I looked into this a while back when we were talking about changing the
sampling method. The conclusions were discouraging. Fundamentally, using
constant sized samples of data for n_distinct is bogus. Constant sized samples
only work for things like the histograms that can be analyzed through standard
statistics population sampling which depends on the law of large numbers.
n_distinct requires you to estimate how frequently very rare things occur. You
can't apply the law of large numbers because even a single instance of a value
out of a large pool alters the results disproportionately.
To get a valid estimate for n_distinct you would need to sample a fixed
percentage of the table. Not a fixed size sample. That just isn't practical.
Moreover, I think the percentage would have to be quite large. Even if you
sampled half the table I think the confidence interval would be quite wide.
The situation is worsened because it's unclear how to interpolate values for
subsets of the table. If the histogram says you have a million records and
you're adding a clause that has a selectivity of 50% then half a million is a
good guess. But if what you care about is n_distinct and you start with a
million records with 1,000 distinct values and then apply a clause that
filters 50% of them, how do you estimate the resulting n_distinct? 500 is
clearly wrong, but 1,000 is wrong too. You could end up with anywhere from 0
to 1,000 and you have no good way to figure out where the truth lies.
So I fear this is fundamentally a hopeless situation. It's going to be
difficult to consistently get good plans for any queries that depend on good
estimates for n_distinct.
--
greg
Greg,
I looked into this a while back when we were talking about changing the
sampling method. The conclusions were discouraging. Fundamentally, using
constant sized samples of data for n_distinct is bogus. Constant sized
samples only work for things like the histograms that can be analyzed
through standard statistics population sampling which depends on the law of
large numbers.
Well, unusual distributions are certainly tough. But I think the problem
exists even for relatively well-distributed populations. Part of it is, I
believe, the formula we are using:
n*d / (n - f1 + f1*n/N)
This is an estimation formula from Haas and Stokes in IBM Research Report RJ
10025, and is called the DUJ1 formula.
(http://www.almaden.ibm.com/cs/people/peterh/jasa3rj.pdf) It appears to
suck. For example, take my table:
rows: 26million (N)
distinct values: 3.4million
I took a random sample of 1000 rows (n) from that table. It contained:
968 values that occurred only once (f1)
981 distinct values (d)
Any human being looking at that sample would assume a large number of distinct
values; after all, 96.8% of the values occurred only once.
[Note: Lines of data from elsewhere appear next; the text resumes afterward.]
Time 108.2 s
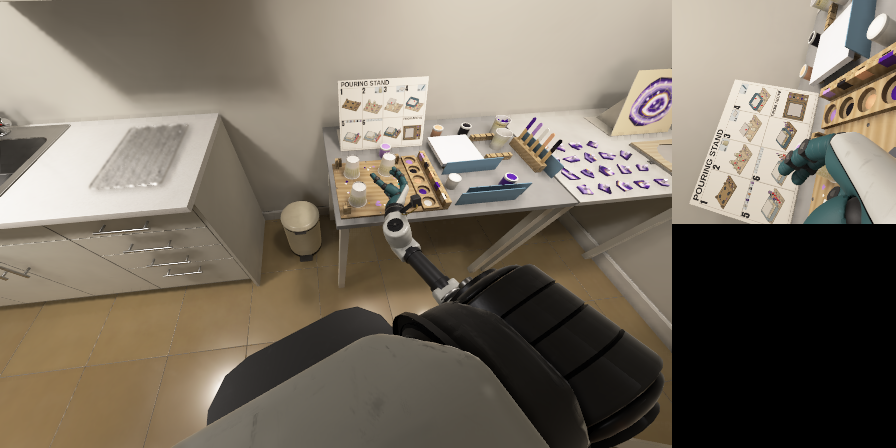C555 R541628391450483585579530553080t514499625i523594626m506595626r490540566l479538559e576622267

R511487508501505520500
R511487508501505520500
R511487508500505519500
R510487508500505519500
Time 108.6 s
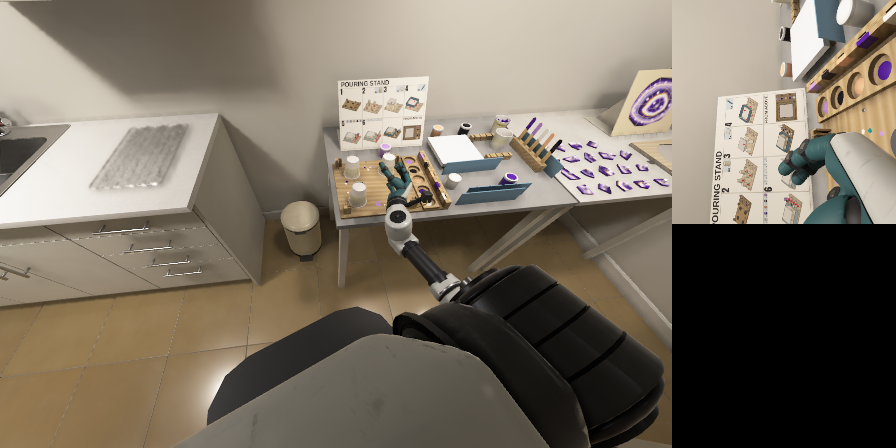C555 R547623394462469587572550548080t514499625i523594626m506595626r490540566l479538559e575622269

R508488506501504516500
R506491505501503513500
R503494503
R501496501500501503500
But the formula
gives us:
1000*981 / ( 1000 - 968 + ( 968 * 1000/26000000 ) ) = 30620
This is obviously dramatically wrong, by a factor of 100. The math gets worse
as the sample size goes down:
Sample 250, 248 distinct values, 246 unique values:
250*248 / ( 250 - 246 + ( 246 * 250 / 26000000 ) ) = 15490
Even in a case with an ovewhelming majority of unique values, the formula gets
it wrong:
999 unque values in sample
998 appearing only once:
1000*999 / ( 1000 - 998 + ( 998 * 1000 / 26000000 ) ) = 490093
This means that, with a sample size of 1000 a table of 26million rows cannot
ever have with this formula more than half a million distinct values, unless
the column is a unique column.
Overall, our formula is inherently conservative of n_distinct. That is, I
believe that it is actually computing the *smallest* number of distinct
values which would reasonably produce the given sample, rather than the
*median* one. This is contrary to the notes in analyze.c, which seem to
think that we're *overestimating* n_distinct.
This formula appears broken everywhere:
Table: 969000 rows
Distinct values: 374000
Sample Size: 1000
Unique values in sample: 938
Values appearing only once: 918
1000*938 / ( 1000 - 918 + ( 918 * 1000 / 969000 ) ) = 11308
Again, too small by a factor of 20x.
This is so broken, in fact, that I'm wondering if we've read the paper right?
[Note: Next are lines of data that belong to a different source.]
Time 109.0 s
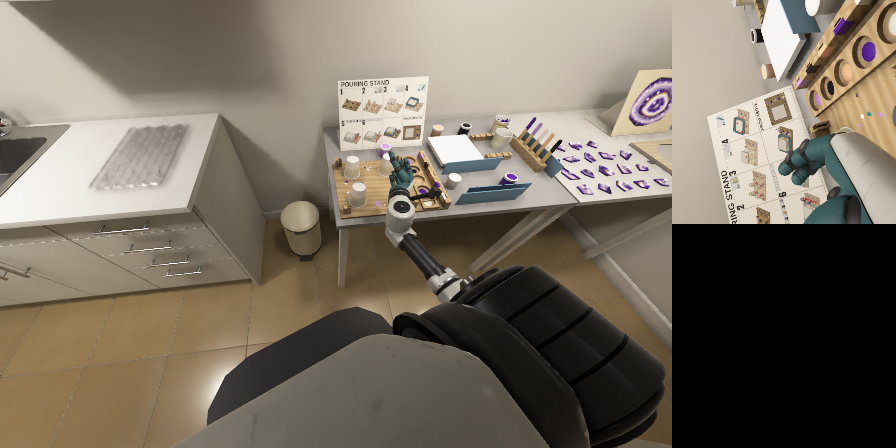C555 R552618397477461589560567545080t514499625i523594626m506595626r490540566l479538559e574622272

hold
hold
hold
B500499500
I've perused the paper on almaden, and the DUJ1 formula appears considerably
more complex than the formula we're using.
Can someone whose math is more recent than calculus in 1989 take a look at
that paper, and look at the formula toward the bottom of page 10, and see if
we are correctly interpreting it? I'm particularly confused as to what "q"
and "d-sub-n" represent. Thanks!
--
--Josh
Josh Berkus
Aglio Database Solutions
San Francisco
Josh Berkus said:
Well, unusual distributions are certainly tough. But I think the
problem exists even for relatively well-distributed populations.
Part of it is, I believe, the formula we are using:n*d / (n - f1 + f1*n/N)
[snip]
This is so broken, in fact, that I'm wondering if we've read the paper
right? I've perused the paper on almaden, and the DUJ1 formula
appears considerably more complex than the formula we're using.Can someone whose math is more recent than calculus in 1989 take a look
at that paper, and look at the formula toward the bottom of page 10,
and see if we are correctly interpreting it? I'm particularly
confused as to what "q" and "d-sub-n" represent. Thanks!
Math not too recent ...
I quickly read the paper and independently came up with the same formula you
say above we are applying. The formula is on the page that is numbered 6,
although it's the tenth page in the PDF.
q = n/N = ratio of sample size to population size
d_sub_n = d = number of distinct classes in sample
cheers
andrew
People,
Can someone whose math is more recent than calculus in 1989 take a look at
that paper, and look at the formula toward the bottom of page 10, and see
if we are correctly interpreting it? I'm particularly confused as to
what "q" and "d-sub-n" represent. Thanks!
Actually, I managed to solve for these and it appears we are using the formula
correctly. It's just a bad formula.
--
--Josh
Josh Berkus
Aglio Database Solutions
San Francisco
Josh Berkus <josh@agliodbs.com> writes:
Overall, our formula is inherently conservative of n_distinct. That is, I
believe that it is actually computing the *smallest* number of distinct
values which would reasonably produce the given sample, rather than the
*median* one. This is contrary to the notes in analyze.c, which seem to
think that we're *overestimating* n_distinct.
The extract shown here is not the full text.